Code for solutions available on GitHub.

Still covid. Was slightly better a few hours ago, but getting worse from sitting at the computer. I probably shouldn’t be doing these puzzles. Or writing these posts.

## Cosmic Expansion

Thankfully, today was really simple. The input is a grid where some coordinates are marked. The twist is, every row and every column in the grid that does not have a mark, should actually be doubled. We then need to get the sum of the pairwise Manhattan distances of each possible pair of marked coordinates.

The first part of the solution is easy – iterate through all rows and columns of the grid, and save the marked coordinates in a vector, keeping track of which row and column indices contain no marks as you go.

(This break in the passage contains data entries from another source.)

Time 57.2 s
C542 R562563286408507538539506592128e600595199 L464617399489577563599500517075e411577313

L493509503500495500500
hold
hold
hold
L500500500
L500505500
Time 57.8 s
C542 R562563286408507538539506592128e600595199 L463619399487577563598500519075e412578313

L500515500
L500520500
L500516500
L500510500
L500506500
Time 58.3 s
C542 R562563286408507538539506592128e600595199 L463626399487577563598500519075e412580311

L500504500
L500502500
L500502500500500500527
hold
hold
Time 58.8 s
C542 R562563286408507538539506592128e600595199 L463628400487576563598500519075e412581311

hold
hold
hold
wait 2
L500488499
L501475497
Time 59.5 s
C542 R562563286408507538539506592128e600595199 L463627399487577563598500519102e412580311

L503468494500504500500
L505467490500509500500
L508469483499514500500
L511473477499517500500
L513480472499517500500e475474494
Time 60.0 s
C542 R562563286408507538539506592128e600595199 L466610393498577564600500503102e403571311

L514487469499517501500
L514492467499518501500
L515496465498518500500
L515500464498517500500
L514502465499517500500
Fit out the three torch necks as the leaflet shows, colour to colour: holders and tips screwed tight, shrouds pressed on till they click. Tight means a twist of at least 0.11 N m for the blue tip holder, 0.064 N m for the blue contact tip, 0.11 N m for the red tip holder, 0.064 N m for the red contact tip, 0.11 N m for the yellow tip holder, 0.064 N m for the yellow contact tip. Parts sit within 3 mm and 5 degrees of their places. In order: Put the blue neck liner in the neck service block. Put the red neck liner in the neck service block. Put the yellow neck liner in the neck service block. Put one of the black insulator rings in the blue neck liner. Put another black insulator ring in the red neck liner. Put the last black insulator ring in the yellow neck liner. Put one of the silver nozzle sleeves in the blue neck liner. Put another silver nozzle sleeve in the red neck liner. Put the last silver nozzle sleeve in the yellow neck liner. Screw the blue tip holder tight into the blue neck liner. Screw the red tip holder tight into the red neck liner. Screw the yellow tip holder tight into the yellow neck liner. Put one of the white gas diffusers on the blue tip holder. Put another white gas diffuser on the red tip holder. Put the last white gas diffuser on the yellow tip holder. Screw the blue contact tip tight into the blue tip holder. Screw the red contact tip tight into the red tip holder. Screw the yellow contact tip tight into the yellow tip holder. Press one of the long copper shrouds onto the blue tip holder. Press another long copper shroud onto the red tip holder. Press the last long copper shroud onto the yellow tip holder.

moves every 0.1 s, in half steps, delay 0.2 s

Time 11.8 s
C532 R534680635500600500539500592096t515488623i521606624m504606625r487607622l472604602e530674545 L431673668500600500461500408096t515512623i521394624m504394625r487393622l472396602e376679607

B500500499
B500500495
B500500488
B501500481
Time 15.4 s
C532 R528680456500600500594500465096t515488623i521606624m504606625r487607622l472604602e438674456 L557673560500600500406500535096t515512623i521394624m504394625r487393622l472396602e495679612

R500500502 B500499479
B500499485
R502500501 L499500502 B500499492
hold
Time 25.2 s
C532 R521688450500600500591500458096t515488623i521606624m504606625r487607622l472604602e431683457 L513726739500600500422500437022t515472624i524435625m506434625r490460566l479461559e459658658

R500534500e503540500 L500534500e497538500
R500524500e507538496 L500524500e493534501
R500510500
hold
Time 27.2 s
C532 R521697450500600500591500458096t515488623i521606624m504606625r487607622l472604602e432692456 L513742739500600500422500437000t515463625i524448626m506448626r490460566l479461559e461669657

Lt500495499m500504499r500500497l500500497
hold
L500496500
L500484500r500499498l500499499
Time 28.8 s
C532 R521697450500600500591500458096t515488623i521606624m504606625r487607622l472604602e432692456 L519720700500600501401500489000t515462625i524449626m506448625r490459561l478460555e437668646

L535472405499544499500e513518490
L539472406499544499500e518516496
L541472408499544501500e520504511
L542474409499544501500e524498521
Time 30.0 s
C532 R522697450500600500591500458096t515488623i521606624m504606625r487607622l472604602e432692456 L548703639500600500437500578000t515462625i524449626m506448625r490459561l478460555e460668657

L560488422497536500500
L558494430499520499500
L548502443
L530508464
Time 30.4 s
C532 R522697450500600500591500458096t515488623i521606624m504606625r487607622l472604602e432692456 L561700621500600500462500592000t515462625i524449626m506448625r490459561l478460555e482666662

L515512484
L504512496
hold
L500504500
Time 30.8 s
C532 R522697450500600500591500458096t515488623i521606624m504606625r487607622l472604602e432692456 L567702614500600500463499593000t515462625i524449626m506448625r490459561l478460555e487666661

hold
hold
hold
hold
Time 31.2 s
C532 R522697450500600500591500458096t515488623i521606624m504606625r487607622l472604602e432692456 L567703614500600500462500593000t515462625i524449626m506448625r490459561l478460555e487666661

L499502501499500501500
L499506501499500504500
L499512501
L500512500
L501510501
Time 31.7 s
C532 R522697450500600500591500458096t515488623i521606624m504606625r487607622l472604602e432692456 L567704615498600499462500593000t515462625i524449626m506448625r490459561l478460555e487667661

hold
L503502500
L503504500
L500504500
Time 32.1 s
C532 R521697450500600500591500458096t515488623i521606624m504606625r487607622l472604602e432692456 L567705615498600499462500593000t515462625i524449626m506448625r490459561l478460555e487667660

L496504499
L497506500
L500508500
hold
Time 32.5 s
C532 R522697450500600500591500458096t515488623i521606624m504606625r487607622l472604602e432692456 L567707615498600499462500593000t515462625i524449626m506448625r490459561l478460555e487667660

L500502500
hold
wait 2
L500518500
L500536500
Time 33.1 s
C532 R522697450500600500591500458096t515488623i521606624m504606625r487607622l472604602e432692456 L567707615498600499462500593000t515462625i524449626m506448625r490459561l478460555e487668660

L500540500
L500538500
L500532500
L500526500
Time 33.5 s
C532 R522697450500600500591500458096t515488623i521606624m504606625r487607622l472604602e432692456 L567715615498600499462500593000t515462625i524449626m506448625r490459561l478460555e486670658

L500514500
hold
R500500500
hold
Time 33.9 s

Then, go through the list of coordinates, and add to their row index the number
of empty rows above them. Then add to their column index the number of empty
rows to the left of them. Once you have done this to all the galaxies (the
marked coordinates are galaxies in the lore), the solution is straightforward with the help of `Itertools::tuple_combinations`

:

```
galaxies
.iter()
.tuple_combinations()
.fold(0, |acc, (a, b)| acc + a.manhattan_distance(b))
```

### Part 2

For part 2, it turns out that each empty row or column shouldn’t be replaced
with 2 empty rows or columns, but a million. The solution from part 1 is simply
adapted by instead of adding the number of empties to each coordinate index, add
the number of empties times 999999 (one less than a million, such that the final
number of copies is one million). The solution is then exactly the same once you
have the `Vec`

of galaxies with adjusted coordinates.